Sorry, but I don't see a solution for that besides managing strings in Weblate or using rich localization formats as Fluent which allow you to define arbitrary conditions inside the translation.

burner1024 commented 3 years ago

@nijel when using variants, though, where do they go in the PO file? Does Weblate "Context" from Tools menu get saved in msgctxt? Is it possible to link them to the original string by looking at the resulting PO file? (For a given string in PO, find its variants in the PO). And in Weblate, do they get associated to the same source file/string as the original string (source context file:string)?

nijel commented 3 years ago

The variants are for grouping existing strings, see https://docs.weblate.org/en/latest/devel/translations.html#variants

burner1024 commented 3 years ago

I mean

The additional variant for a string can also be added using the Tools while translating (when Manage strings is turned on):

nijel commented 3 years ago

Yes, that adds a string with given msgctxt.

burner1024 commented 3 years ago

And do they get associated to the same source context file:string? ("Occurence" in PO terms) If not, what do they get for occurence?

nijel commented 3 years ago

The strings will be associated via variant:ORIGINAL STRING flag, see https://docs.weblate.org/en/latest/devel/translations.html#manual-variants

burner1024 commented 3 years ago

Yes, I got that, but what does it mean in PO terms?

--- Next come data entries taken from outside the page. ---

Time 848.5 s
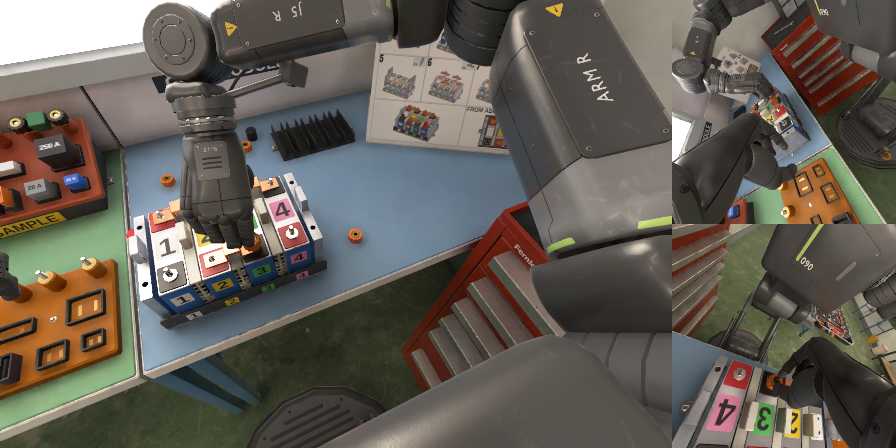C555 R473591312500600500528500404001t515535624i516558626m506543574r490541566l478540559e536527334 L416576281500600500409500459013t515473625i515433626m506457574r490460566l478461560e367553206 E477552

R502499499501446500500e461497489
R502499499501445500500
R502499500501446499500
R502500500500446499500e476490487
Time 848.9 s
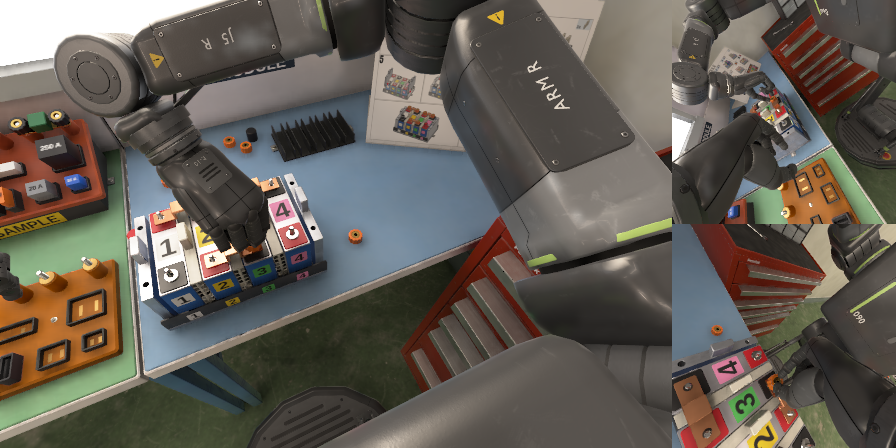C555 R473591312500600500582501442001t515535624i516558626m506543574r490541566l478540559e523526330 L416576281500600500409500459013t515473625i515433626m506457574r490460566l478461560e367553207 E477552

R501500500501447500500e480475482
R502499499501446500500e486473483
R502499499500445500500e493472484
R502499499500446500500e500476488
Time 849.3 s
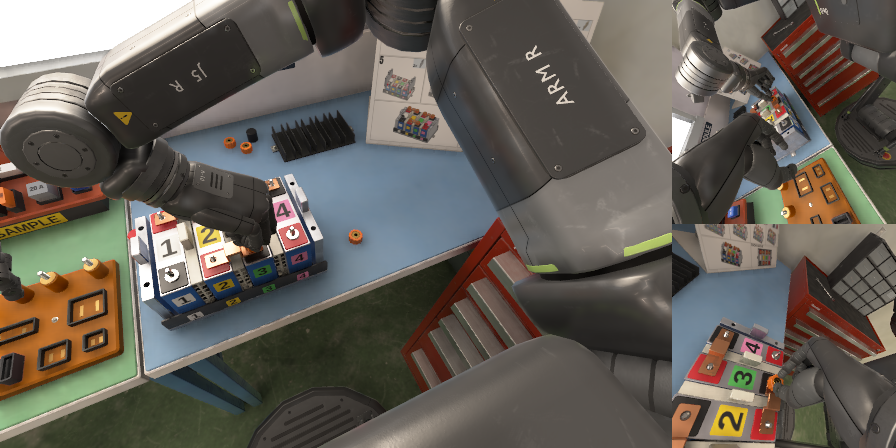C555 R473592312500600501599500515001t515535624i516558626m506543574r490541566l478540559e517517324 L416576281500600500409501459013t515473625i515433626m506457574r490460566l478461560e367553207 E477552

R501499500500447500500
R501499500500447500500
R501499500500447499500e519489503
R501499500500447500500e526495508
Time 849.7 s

I mean, suppose that original PO string is this:

#: ascension.tra:1014
msgid "Focus"
msgstr "Concentración"

When a manual variant is added, how the resulting PO will look like?

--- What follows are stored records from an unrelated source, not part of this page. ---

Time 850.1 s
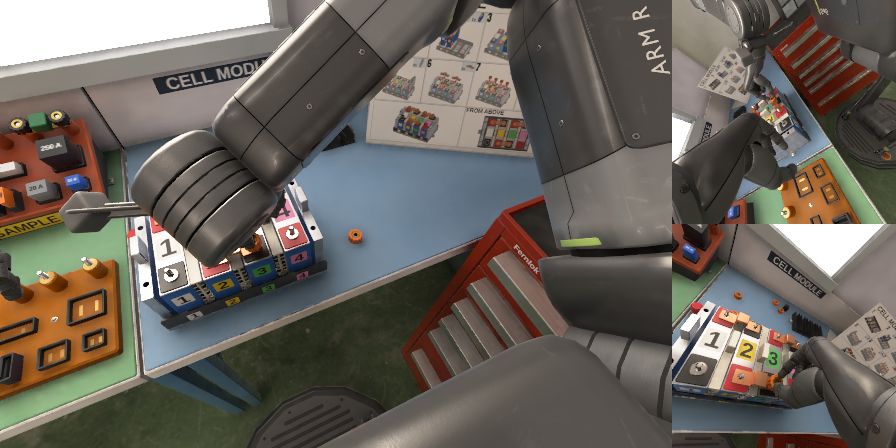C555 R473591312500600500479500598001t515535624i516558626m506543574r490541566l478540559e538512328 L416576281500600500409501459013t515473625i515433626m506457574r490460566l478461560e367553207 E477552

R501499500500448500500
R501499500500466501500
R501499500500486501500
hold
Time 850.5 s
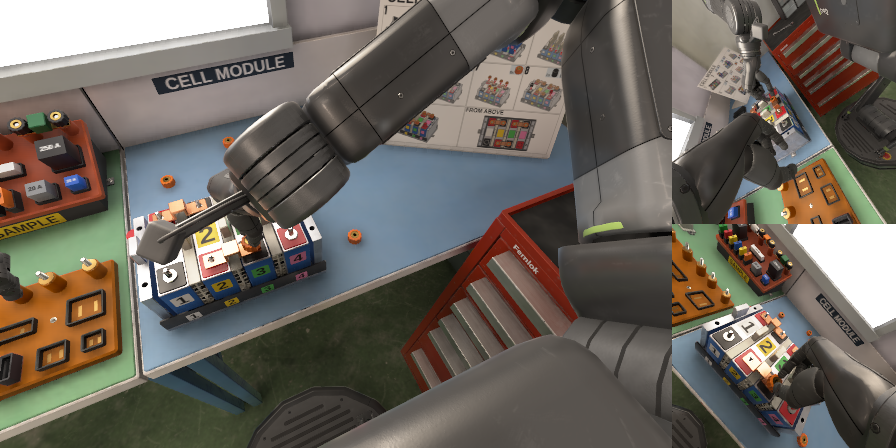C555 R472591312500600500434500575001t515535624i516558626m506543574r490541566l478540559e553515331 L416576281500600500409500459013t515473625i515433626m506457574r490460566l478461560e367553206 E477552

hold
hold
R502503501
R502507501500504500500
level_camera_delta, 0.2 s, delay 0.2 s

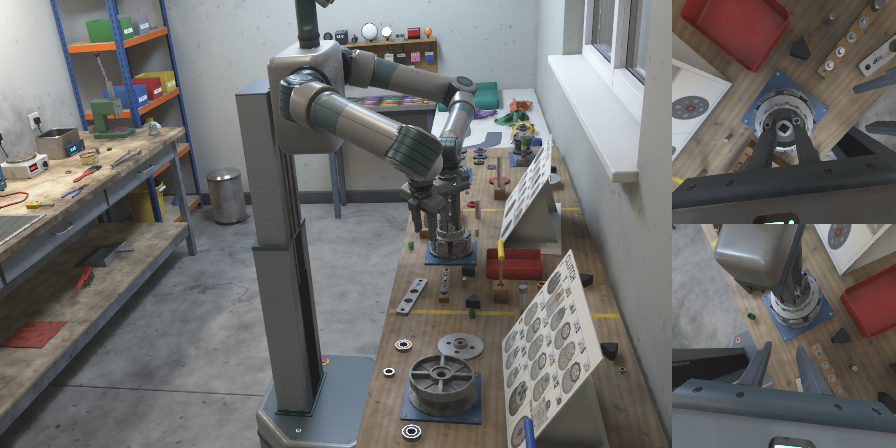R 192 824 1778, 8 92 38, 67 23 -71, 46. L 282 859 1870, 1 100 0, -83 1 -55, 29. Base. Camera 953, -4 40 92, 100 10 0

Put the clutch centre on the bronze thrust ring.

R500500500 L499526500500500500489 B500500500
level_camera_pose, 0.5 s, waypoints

nijel commented 3 years ago

The variant information is not stored in the PO file.

burner1024 commented 3 years ago

But you said that it adds a string with the given Context/msgctxt.

nijel commented 3 years ago

Yes, whatever you enter in "Context" will end up in msgctxt:

image

But this has nothing to do with linking these two strings together, that is currently done purely via flags in Weblate.

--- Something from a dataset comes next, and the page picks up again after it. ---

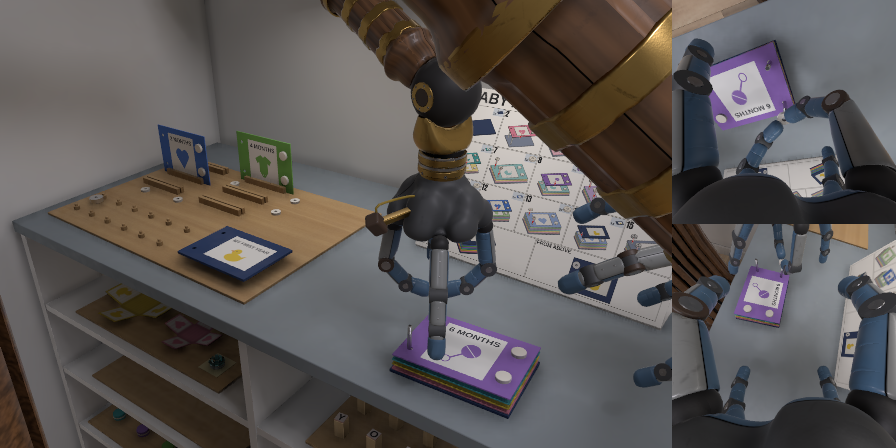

burner1024 commented 3 years ago

Sorry, I'm trying to make myself clear, but apparently not succeding. So let's say I have the original string translated in PO:

# original string
#: ascension.tra:1014
msgid "Focus"
msgstr "Concentración"

Its PO occurence is ascension.tra:1014.

Now I go and add a manual variant in Weblate: Captura de pantalla de 2021-06-01 19-36-33

The question is, after the variant is added, how does it look in the PO?

This is what I expect, but some things are not clear, see the comments:

# original string
#: ascension.tra:1014
msgid "Focus"
msgstr "Concentración"

# ADDED VARIANT. IS THIS HOW IT WILL LOOK?
#: WHAT IS HERE? (occurence)
msgid "Focus"
msgstr "Concentración-alt"
msgctxt "alt-context"
nijel commented 3 years ago

It will have no additional information:

# original string
#: ascension.tra:1014
msgid "Focus"
msgstr "Concentración"

msgctxt "alt-context"
msgid "Focus"
msgstr "Concentración-alt"
burner1024 commented 3 years ago

OK, I got it, thank you for explanation. I might be able to work with that.

burner1024 commented 3 years ago

@nijel one more question, if I may. Supposing that I have strings and their variants already in PO as described above, but variants are not marked as such, how can I bulk mark the variants so that Weblate knows that they are fact variants?

I assume some kind of script as for string1 in (select * from strings); if count(select string2 from strings where string1.msgid == string2.msgid)>1; then insert into variants (string.id, string2.id); done. Should I use SQL? API? CLI? Obviously not asking for a complete solution, just some pointers. Can't find docs on SQL schema.

nijel commented 3 years ago

Using API should work for this:

  1. List all strings using https://docs.weblate.org/en/latest/api.html#get--api-translations-(string-project)-(string-component)-(string-language)-units-
  2. Add flag variant:"string" to all matching units using https://docs.weblate.org/en/latest/api.html#patch--api-units-(int-id)-

The SQL schema is generated by Django ORM, there is currently no documentation on that (and there probably won't ever be any as it is not recommended to use SQL directly as there might be logic constrains not being applied at SQL level).